Being the son of a Grand Duke didn’t keep Vladimir away from the perils and cruelty of the war. On several occasions he was sent off to make dangerous reconnaissances, and more than once shells and bullets fell quite near him. For his courage he was awarded a military medal, Saint Anne of the 4th Degree. Promoted to lieutenant, he was popular among the soldiers.

Grand Duke Konstantin Romanov - "K.R."
Grand Duke Konstantin Romanov - "K.R."

In the trenches Vladimir kept on writing, and along with many verses expressing intimate love feelings and memories, his lyrics began to depict the suffering and destruction caused by the conflict, the blessed work of the sisters of mercy, and the death of dear comrades from the Corps-des-Pages. He also translated into Alexandrine verse in French a famous drama written by Grand Duke Konstantin, The King of the Jews. In April of 1915, while the young soldier was at home in Tsarskoye Selo enjoying a week’s leave, K.R. expressed his wish to hear the translation, and invited the young author and his parents to Pavlovsk. He was already a very sick man, and the high quality of the translation moved him deeply. With tears in his eyes he said: “I have had one of the greatest emotions of my life - I owe it to Volodya. I cannot say anymore. I am dying. I pass on to him my lyre. I bequeath to him my talent as a poet, as though he were my son.” K.R. wanted Vladimir’s translation to be published in France, but the war wasn’t a good time for such projects. Unfortunately, the text was never printed in Russia either, and was lost during the Revolution.

The October Revolution in Russia and the beginning of the Bolshevik regime marked the first steps of a lengthy calvary for all the relatives of the Tsar who had chosen to stay in Russia. Soon time was running out fast for all the relatives of the Tsar, Romanovs or not. On March 3, 1918, one of the most powerful commissars of Petrograd, Moisey Solomonovich Uritzky, ordered all the members of the Romanov family to present themselves to the city’s Cheka. Since Grand Duke Paul was ill, the family decided that Princess Paley would take a doctor’s certificate to the Cheka, and that Vladimir, who did not bear the name of Romanov, would remain at home, in the hope that he would pass unnoticed. However, the Cheka agents told Princess Paley that Vladimir should present himself the next day.

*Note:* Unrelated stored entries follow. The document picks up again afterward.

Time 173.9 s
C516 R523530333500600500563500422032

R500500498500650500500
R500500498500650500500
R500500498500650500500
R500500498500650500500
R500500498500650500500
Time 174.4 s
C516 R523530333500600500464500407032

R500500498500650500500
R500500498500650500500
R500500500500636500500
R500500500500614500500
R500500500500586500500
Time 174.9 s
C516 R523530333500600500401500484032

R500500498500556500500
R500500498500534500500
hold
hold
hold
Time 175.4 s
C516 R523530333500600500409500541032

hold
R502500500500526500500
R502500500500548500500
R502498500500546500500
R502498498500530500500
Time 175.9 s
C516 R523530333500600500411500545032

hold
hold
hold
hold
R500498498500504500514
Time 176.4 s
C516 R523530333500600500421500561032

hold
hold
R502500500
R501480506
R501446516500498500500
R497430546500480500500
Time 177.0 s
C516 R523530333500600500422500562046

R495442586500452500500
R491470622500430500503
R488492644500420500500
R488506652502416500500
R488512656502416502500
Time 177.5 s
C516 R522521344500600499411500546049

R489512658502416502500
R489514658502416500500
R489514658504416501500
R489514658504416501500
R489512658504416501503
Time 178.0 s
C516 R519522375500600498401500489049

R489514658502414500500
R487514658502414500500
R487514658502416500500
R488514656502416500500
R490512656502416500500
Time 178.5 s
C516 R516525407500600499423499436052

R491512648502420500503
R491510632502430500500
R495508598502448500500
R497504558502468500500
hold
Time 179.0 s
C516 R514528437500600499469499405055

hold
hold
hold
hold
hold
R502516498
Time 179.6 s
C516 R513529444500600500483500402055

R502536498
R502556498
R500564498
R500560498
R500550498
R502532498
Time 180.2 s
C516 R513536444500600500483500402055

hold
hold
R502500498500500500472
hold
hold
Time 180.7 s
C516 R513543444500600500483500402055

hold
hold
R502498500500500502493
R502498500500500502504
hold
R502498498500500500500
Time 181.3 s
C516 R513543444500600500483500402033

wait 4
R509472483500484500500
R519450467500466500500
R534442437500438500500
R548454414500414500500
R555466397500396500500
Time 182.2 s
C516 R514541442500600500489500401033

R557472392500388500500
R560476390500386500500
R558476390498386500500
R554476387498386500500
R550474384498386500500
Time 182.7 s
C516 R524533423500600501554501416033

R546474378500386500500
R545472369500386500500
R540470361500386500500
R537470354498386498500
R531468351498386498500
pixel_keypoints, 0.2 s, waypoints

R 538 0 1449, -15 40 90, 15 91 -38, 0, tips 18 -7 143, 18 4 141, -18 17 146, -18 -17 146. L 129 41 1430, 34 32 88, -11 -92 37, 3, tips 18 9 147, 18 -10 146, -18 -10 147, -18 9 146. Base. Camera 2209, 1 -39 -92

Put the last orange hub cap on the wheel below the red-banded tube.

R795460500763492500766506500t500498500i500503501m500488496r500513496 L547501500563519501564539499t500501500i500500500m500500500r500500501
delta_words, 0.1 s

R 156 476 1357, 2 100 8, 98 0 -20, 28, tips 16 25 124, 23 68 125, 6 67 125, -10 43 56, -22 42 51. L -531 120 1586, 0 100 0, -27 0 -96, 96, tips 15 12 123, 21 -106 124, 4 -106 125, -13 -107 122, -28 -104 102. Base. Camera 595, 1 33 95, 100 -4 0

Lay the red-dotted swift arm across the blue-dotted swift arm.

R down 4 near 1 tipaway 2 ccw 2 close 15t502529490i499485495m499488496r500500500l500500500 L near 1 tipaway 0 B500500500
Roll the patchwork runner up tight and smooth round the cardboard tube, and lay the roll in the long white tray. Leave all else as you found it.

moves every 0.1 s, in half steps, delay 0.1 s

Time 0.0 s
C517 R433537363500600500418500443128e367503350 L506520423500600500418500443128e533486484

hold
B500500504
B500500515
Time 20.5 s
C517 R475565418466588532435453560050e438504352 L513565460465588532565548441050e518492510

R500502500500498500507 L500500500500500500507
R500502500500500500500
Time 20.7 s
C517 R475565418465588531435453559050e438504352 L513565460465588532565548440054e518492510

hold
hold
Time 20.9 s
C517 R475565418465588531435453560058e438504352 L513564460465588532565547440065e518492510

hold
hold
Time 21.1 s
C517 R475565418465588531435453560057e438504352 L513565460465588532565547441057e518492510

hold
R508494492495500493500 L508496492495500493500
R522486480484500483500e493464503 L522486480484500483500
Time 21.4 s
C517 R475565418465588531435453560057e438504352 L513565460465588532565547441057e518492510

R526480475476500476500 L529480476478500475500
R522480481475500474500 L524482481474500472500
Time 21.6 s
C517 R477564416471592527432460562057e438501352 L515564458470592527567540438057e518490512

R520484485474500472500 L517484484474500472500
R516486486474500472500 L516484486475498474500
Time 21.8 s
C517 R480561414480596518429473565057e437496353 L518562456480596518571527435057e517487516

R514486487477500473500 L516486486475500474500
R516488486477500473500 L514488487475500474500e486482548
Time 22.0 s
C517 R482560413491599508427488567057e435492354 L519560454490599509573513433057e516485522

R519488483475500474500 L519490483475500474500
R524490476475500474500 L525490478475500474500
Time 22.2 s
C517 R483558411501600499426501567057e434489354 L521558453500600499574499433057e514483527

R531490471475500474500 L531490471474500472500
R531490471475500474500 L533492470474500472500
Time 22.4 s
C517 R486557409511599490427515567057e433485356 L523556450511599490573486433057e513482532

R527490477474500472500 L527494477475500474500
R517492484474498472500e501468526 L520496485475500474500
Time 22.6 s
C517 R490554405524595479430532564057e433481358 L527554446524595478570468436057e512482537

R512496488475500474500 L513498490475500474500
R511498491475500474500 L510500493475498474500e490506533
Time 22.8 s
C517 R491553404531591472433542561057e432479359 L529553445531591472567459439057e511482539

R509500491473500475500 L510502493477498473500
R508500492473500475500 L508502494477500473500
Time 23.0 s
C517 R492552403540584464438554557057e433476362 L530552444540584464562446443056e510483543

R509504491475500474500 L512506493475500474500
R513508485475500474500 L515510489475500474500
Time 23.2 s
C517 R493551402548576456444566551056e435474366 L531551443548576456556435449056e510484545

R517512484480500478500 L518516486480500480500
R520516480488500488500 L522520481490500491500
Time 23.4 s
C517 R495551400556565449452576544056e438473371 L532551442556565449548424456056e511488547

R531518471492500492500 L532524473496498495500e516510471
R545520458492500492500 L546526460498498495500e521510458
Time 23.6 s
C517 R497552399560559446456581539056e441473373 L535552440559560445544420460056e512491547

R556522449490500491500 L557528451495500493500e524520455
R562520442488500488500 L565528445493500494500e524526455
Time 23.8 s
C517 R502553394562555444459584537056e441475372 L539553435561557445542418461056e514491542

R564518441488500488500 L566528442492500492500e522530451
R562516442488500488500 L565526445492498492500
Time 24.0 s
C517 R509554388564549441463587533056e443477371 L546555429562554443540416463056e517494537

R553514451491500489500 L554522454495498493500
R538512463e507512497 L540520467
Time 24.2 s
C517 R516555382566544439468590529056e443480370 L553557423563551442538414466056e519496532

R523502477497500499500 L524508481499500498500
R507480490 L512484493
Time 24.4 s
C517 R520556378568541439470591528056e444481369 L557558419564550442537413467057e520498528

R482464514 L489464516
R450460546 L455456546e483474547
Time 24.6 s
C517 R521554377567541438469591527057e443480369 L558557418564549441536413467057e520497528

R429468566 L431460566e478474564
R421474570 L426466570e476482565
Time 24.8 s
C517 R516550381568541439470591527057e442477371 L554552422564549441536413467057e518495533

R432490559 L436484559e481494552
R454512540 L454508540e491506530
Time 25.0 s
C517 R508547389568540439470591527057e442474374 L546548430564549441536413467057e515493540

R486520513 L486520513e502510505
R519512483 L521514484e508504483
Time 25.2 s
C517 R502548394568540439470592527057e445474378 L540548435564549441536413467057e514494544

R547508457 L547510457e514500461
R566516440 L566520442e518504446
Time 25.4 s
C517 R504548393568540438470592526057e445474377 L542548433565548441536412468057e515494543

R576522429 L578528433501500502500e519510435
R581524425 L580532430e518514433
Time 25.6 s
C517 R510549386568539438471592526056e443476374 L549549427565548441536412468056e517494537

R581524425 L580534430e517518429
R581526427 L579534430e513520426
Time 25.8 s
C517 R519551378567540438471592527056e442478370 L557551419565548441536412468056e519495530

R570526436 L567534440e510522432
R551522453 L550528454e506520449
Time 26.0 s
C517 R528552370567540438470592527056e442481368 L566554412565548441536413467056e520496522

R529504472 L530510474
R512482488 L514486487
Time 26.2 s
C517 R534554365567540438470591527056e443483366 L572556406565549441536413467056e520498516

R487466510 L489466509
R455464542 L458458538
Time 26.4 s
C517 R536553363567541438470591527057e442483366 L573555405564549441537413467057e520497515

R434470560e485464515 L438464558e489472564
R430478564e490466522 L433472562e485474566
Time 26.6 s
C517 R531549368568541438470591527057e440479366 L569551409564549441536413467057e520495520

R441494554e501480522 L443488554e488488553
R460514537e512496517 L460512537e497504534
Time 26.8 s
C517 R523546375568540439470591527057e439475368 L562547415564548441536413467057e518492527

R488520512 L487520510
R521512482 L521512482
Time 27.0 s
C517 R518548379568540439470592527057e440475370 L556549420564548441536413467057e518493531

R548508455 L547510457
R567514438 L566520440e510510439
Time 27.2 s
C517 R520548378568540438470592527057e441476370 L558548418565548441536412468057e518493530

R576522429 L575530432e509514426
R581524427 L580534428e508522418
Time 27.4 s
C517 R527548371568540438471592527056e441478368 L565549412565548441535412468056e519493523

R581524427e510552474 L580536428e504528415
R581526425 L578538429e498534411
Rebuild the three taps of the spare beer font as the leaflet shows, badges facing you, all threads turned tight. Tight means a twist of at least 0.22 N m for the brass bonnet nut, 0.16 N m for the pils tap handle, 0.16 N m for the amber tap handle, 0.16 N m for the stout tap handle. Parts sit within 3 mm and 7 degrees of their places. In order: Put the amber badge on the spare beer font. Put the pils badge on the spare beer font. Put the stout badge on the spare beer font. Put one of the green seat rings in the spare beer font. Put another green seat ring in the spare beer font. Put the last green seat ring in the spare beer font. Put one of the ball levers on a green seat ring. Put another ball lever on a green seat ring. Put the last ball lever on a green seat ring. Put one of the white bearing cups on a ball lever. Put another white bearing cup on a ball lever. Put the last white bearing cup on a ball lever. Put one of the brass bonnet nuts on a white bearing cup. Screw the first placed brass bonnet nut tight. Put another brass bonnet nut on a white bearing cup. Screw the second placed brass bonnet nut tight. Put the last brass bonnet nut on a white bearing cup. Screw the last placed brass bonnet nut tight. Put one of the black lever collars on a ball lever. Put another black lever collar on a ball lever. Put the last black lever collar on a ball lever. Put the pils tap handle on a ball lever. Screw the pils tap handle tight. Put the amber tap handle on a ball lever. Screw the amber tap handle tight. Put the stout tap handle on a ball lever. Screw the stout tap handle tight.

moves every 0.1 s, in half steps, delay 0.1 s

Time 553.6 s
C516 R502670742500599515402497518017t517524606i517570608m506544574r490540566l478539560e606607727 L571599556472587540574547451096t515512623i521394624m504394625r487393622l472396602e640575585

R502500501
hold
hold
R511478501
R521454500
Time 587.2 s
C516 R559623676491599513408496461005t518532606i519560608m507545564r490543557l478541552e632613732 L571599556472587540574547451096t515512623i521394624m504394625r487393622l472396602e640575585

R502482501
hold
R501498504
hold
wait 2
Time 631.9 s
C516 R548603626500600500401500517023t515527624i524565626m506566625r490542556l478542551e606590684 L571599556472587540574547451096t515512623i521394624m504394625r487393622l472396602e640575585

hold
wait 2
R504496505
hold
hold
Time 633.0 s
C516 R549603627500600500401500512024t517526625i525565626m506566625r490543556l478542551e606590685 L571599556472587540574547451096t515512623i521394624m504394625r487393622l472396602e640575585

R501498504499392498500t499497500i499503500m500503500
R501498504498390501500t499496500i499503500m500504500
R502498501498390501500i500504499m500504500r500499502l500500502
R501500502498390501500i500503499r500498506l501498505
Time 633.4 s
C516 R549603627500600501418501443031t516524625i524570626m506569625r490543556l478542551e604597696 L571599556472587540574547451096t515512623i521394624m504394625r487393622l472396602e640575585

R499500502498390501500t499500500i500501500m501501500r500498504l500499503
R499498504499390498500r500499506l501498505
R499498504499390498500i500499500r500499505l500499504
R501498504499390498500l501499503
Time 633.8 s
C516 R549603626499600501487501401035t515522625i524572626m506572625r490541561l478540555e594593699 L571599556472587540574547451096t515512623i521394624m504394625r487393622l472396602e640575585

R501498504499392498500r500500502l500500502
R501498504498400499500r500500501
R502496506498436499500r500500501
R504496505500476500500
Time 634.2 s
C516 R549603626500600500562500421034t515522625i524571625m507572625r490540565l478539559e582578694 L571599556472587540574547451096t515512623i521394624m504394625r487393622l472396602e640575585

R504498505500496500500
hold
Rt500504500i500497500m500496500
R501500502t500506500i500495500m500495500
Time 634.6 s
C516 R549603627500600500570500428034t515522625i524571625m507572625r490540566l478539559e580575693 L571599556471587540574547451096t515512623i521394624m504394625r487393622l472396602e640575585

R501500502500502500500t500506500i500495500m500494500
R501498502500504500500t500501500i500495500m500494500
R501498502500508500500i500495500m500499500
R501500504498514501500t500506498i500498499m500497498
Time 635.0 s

On March 4th, Vladimir went to the Cheka office in Petrograd. He was received by Uritzky, who made the young poet an insulting offer: “You are going to sign a paper saying that you cease to regard Paul Alexandrovich as your father, and then you will be free at once; if not, you will sign this other paper and that will mean exile.”

Prince Igor Konstantinovich
Prince Igor Konstantinovich

That was his last ticket to life, but Vladimir was a man of principle. Despite the fact that he was boiling over with rage, he didn’t answer and just kept his gaze firmly fixed on the Bolshevik commissar. Uritzky must have seen such a look of reproach and contempt that he said brusquely: “Very well, then, if that’s how it is, sign your sheet of departure into exile.”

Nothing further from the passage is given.